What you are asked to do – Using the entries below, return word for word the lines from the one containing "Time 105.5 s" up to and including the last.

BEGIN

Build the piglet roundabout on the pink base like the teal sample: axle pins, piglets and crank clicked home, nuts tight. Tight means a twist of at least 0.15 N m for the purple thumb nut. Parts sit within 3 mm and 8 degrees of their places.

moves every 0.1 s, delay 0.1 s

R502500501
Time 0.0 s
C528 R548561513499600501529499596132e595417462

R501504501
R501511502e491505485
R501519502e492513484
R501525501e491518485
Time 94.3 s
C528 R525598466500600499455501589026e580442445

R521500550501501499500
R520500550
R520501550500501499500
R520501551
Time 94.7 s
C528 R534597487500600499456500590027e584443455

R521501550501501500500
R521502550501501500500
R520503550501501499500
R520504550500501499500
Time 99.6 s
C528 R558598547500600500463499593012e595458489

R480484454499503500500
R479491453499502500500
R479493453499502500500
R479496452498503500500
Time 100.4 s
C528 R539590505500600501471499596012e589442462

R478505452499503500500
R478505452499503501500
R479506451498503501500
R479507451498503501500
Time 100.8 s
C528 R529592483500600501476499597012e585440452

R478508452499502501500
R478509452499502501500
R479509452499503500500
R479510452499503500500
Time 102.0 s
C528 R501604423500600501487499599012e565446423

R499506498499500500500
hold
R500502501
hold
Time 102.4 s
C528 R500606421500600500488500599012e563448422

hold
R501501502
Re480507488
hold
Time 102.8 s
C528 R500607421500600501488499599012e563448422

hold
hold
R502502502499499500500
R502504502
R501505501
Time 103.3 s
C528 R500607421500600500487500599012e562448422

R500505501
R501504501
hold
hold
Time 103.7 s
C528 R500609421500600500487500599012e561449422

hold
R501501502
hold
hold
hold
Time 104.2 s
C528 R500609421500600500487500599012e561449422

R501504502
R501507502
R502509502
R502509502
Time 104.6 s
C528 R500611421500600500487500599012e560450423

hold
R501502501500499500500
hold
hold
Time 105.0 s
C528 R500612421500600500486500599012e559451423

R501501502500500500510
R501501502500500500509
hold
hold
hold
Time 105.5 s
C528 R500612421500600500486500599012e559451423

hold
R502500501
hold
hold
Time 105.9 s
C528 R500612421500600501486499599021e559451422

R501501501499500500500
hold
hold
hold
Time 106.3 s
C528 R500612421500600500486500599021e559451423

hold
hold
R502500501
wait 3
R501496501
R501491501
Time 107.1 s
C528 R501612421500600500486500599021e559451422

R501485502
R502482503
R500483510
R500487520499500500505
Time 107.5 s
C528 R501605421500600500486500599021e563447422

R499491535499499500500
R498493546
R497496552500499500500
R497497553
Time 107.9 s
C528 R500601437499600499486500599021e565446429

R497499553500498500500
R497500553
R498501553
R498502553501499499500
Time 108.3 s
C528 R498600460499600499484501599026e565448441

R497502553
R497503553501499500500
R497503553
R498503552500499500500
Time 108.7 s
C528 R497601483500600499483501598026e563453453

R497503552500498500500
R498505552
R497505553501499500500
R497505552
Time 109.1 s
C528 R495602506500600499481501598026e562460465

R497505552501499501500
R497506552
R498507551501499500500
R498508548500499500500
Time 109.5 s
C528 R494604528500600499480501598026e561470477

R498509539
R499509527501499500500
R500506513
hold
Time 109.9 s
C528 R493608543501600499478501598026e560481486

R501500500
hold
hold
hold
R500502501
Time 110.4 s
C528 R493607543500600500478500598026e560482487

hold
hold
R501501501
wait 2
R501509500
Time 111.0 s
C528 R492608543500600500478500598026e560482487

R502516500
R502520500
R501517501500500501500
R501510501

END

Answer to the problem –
Time 105.5 s
C528 R500612421500600500486500599012e559451423

hold
R502500501
hold
hold
Time 105.9 s
C528 R500612421500600501486499599021e559451422

R501501501499500500500
hold
hold
hold
Time 106.3 s
C528 R500612421500600500486500599021e559451423

hold
hold
R502500501
wait 3
R501496501
R501491501
Time 107.1 s
C528 R501612421500600500486500599021e559451422

R501485502
R502482503
R500483510
R500487520499500500505
Time 107.5 s
C528 R501605421500600500486500599021e563447422

R499491535499499500500
R498493546
R497496552500499500500
R497497553
Time 107.9 s
C528 R500601437499600499486500599021e565446429

R497499553500498500500
R497500553
R498501553
R498502553501499499500
Time 108.3 s
C528 R498600460499600499484501599026e565448441

R497502553
R497503553501499500500
R497503553
R498503552500499500500
Time 108.7 s
C528 R497601483500600499483501598026e563453453

R497503552500498500500
R498505552
R497505553501499500500
R497505552
Time 109.1 s
C528 R495602506500600499481501598026e562460465

R497505552501499501500
R497506552
R498507551501499500500
R498508548500499500500
Time 109.5 s
C528 R494604528500600499480501598026e561470477

R498509539
R499509527501499500500
R500506513
hold
Time 109.9 s
C528 R493608543501600499478501598026e560481486

R501500500
hold
hold
hold
R500502501
Time 110.4 s
C528 R493607543500600500478500598026e560482487

hold
hold
R501501501
wait 2
R501509500
Time 111.0 s
C528 R492608543500600500478500598026e560482487

R502516500
R502520500
R501517501500500501500
R501510501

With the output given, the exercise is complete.